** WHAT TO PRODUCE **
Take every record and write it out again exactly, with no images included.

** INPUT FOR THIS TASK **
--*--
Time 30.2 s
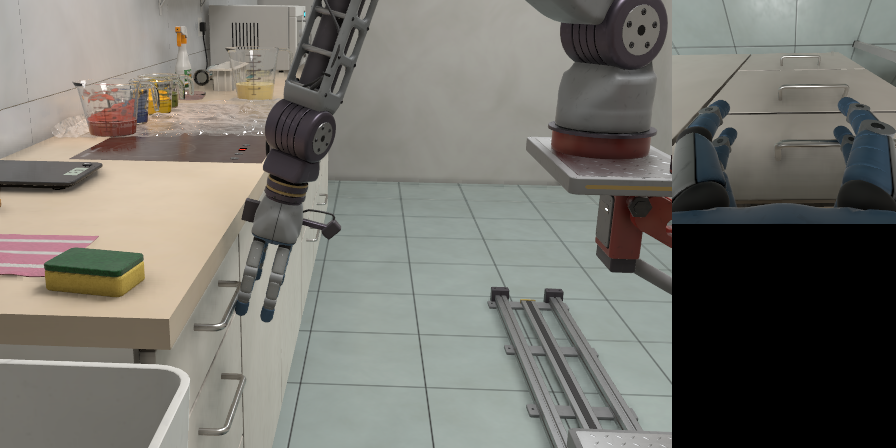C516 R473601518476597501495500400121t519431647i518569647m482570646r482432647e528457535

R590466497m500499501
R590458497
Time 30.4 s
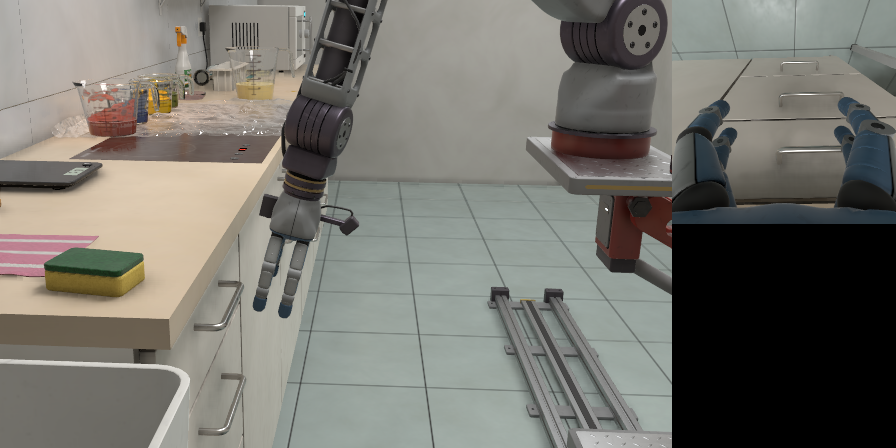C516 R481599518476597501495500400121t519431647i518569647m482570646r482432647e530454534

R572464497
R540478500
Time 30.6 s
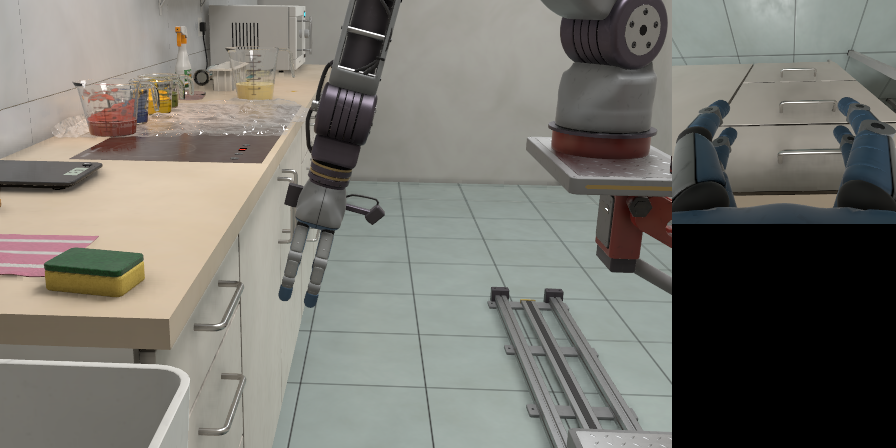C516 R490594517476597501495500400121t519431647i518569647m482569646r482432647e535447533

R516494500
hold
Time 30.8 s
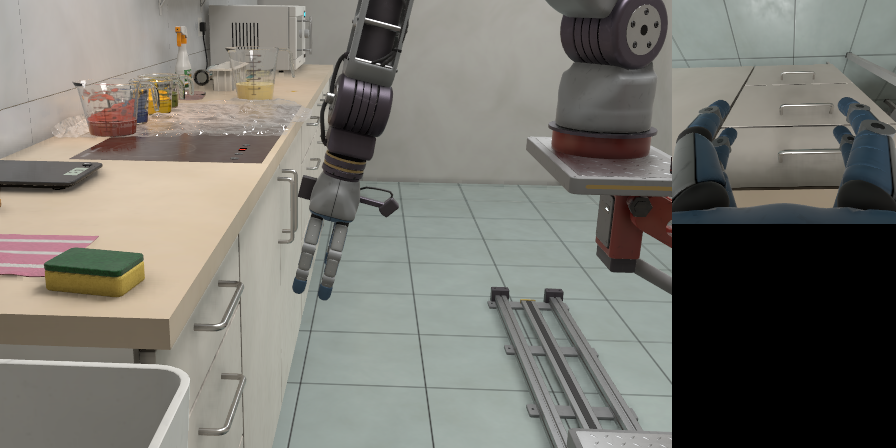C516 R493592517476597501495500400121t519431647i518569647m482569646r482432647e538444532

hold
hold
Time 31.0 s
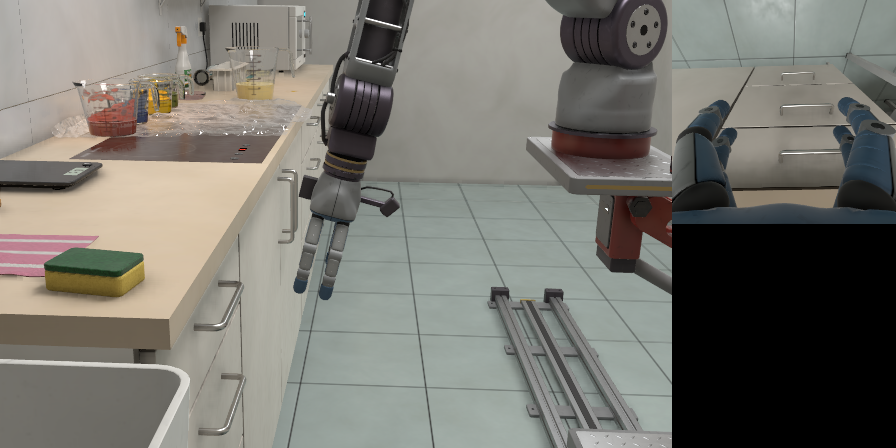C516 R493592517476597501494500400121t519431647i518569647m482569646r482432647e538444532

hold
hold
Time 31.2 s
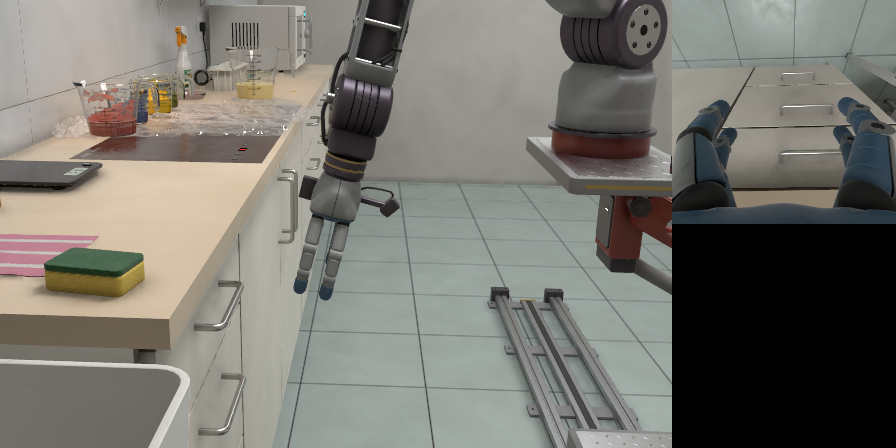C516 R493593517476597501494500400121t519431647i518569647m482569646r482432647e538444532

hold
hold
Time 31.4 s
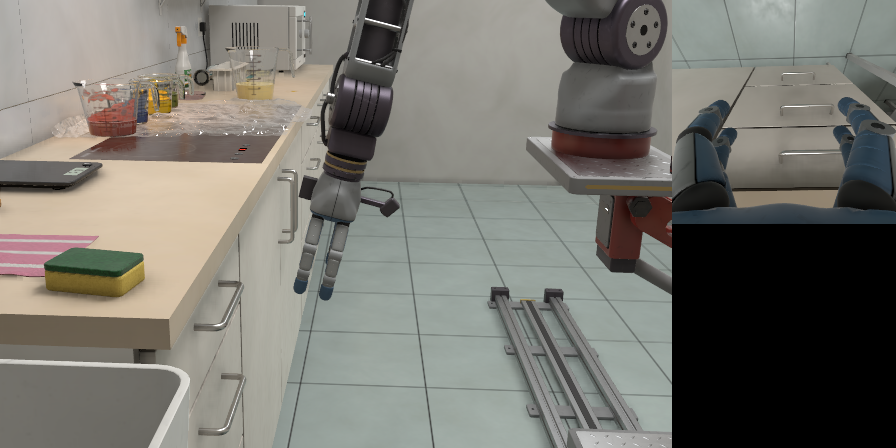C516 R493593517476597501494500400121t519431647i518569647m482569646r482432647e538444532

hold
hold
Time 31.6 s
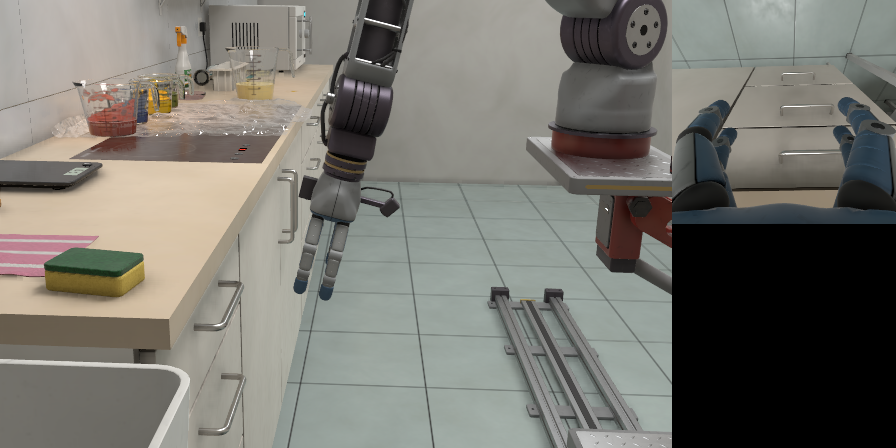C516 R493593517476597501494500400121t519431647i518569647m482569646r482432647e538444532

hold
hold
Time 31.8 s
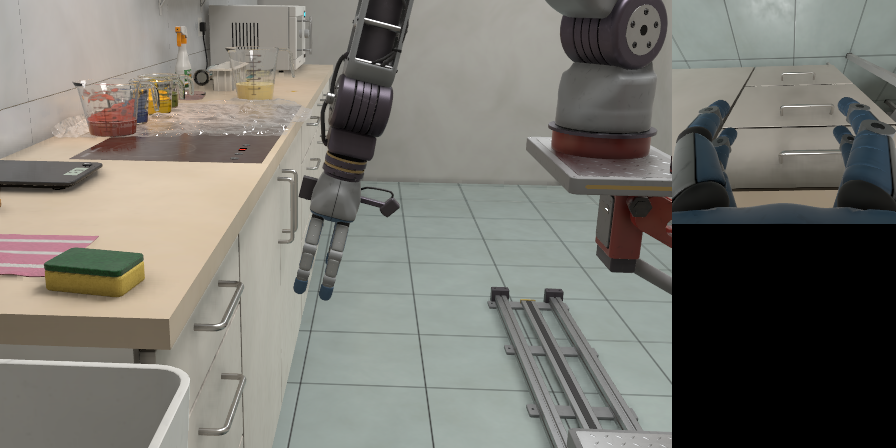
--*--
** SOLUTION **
Time 30.2 s
C516 R473601518476597501495500400121t519431647i518569647m482570646r482432647e528457535

R590466497m500499501
R590458497
Time 30.4 s
C516 R481599518476597501495500400121t519431647i518569647m482570646r482432647e530454534

R572464497
R540478500
Time 30.6 s
C516 R490594517476597501495500400121t519431647i518569647m482569646r482432647e535447533

R516494500
hold
Time 30.8 s
C516 R493592517476597501495500400121t519431647i518569647m482569646r482432647e538444532

hold
hold
Time 31.0 s
C516 R493592517476597501494500400121t519431647i518569647m482569646r482432647e538444532

hold
hold
Time 31.2 s
C516 R493593517476597501494500400121t519431647i518569647m482569646r482432647e538444532

hold
hold
Time 31.4 s
C516 R493593517476597501494500400121t519431647i518569647m482569646r482432647e538444532

hold
hold
Time 31.6 s
C516 R493593517476597501494500400121t519431647i518569647m482569646r482432647e538444532

hold
hold
Time 31.8 s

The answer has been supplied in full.